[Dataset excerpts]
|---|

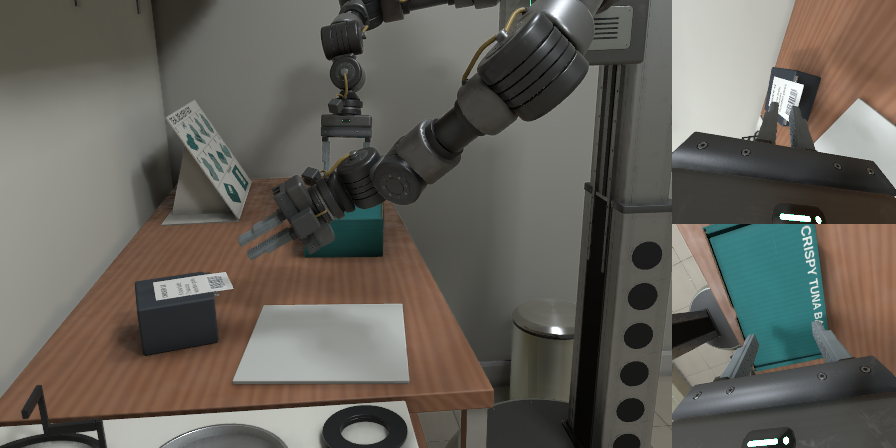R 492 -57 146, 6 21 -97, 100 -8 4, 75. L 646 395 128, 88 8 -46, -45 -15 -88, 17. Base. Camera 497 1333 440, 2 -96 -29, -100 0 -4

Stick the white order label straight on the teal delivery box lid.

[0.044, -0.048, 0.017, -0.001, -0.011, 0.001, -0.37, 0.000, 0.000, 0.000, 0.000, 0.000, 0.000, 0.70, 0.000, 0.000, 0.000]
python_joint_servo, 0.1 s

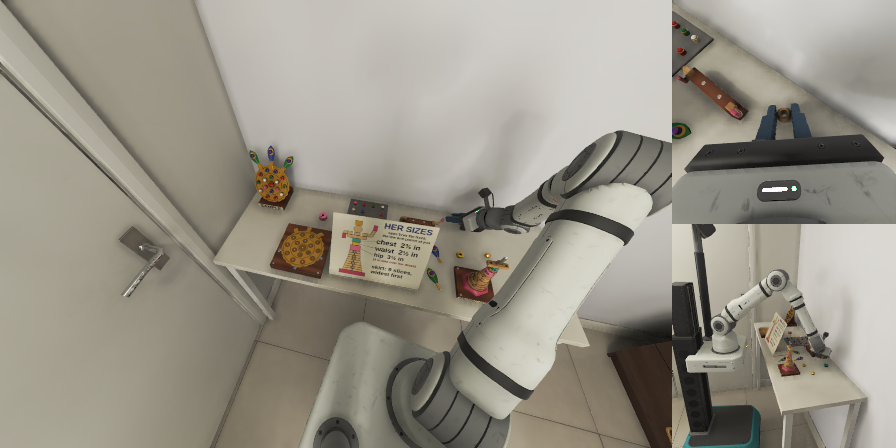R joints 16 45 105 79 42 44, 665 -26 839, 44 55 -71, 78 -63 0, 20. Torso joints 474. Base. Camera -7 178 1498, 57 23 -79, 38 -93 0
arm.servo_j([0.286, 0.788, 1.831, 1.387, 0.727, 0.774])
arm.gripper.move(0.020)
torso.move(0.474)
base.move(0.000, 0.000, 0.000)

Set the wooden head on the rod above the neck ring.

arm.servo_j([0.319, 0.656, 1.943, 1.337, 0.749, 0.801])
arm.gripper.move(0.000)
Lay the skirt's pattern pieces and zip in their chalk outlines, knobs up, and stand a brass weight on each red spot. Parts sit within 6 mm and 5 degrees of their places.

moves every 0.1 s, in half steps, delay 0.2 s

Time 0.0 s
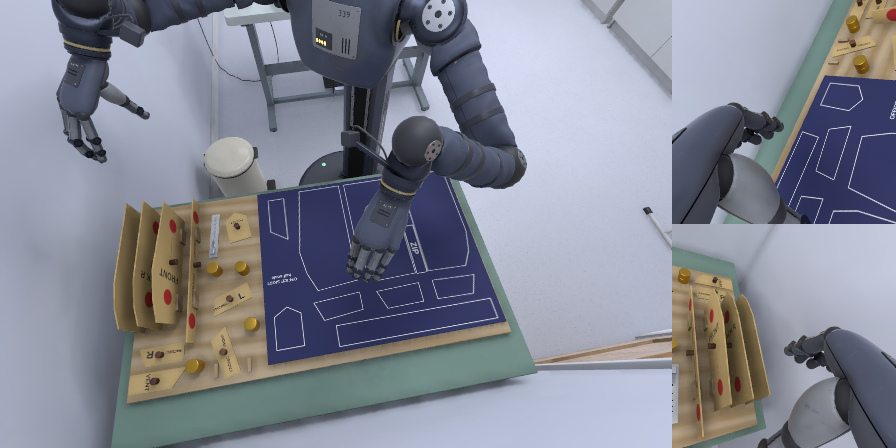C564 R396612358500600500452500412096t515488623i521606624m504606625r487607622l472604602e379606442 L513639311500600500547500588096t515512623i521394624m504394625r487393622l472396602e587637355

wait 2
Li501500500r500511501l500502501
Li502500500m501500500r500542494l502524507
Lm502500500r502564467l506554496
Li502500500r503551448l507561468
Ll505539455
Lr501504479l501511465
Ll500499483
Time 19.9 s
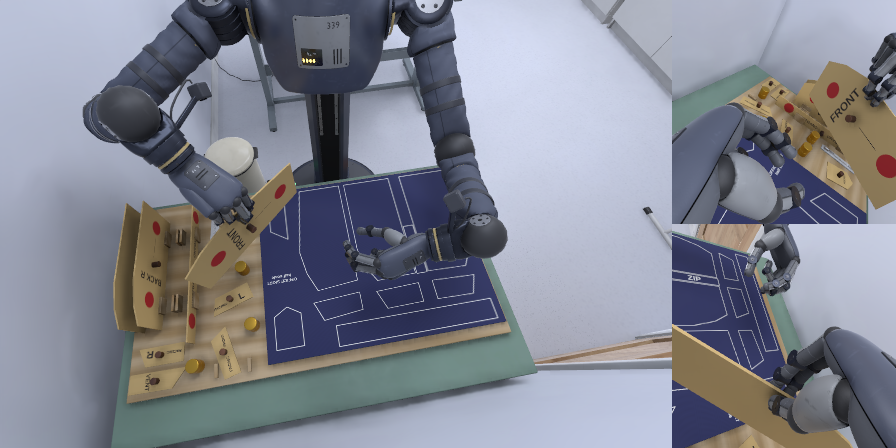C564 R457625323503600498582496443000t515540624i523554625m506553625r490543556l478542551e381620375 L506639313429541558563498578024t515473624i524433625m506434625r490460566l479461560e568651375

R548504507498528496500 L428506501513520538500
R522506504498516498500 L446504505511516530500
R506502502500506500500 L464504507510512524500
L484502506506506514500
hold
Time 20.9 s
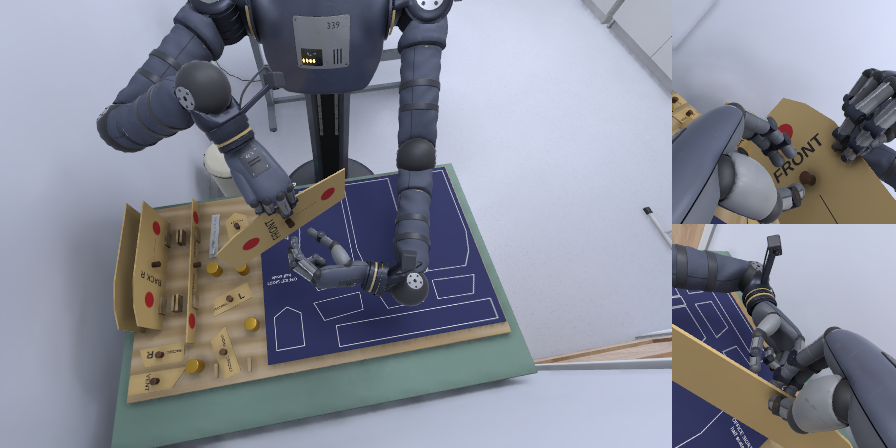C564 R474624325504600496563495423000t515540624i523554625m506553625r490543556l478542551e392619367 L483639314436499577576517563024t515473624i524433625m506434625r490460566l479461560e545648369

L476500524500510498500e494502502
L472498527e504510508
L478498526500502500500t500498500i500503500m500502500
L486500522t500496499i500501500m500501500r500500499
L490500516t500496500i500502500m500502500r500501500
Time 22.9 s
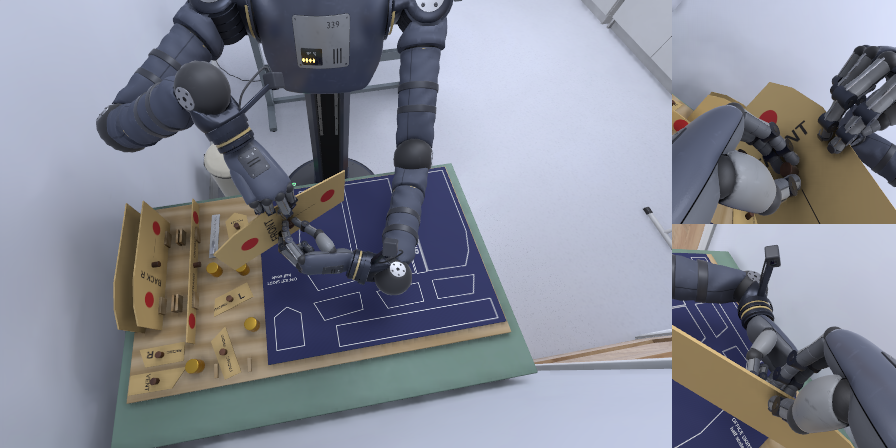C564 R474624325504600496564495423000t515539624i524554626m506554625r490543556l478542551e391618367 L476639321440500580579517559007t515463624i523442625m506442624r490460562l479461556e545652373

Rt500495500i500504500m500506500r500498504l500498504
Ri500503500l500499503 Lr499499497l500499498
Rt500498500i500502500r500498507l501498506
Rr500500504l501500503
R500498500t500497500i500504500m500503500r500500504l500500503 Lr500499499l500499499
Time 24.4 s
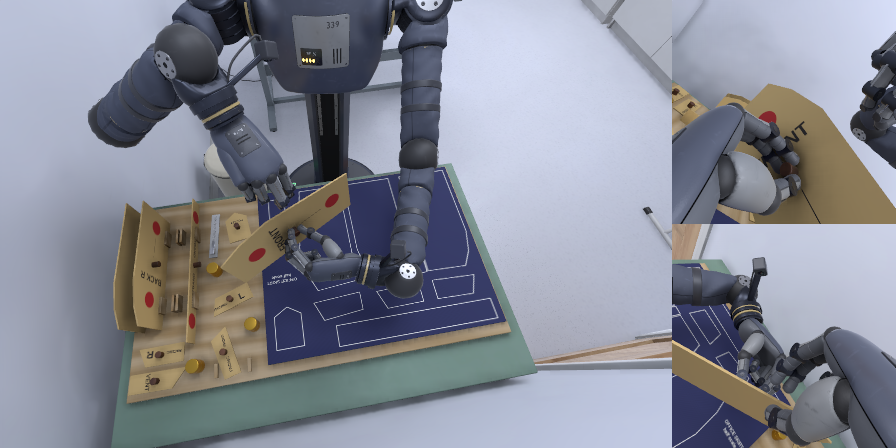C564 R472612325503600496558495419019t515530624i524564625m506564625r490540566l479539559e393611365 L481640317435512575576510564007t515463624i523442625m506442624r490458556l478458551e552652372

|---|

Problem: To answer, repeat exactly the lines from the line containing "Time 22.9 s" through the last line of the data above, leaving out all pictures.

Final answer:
Time 22.9 s
C564 R474624325504600496564495423000t515539624i524554626m506554625r490543556l478542551e391618367 L476639321440500580579517559007t515463624i523442625m506442624r490460562l479461556e545652373

Rt500495500i500504500m500506500r500498504l500498504
Ri500503500l500499503 Lr499499497l500499498
Rt500498500i500502500r500498507l501498506
Rr500500504l501500503
R500498500t500497500i500504500m500503500r500500504l500500503 Lr500499499l500499499
Time 24.4 s
C564 R472612325503600496558495419019t515530624i524564625m506564625r490540566l479539559e393611365 L481640317435512575576510564007t515463624i523442625m506442624r490458556l478458551e552652372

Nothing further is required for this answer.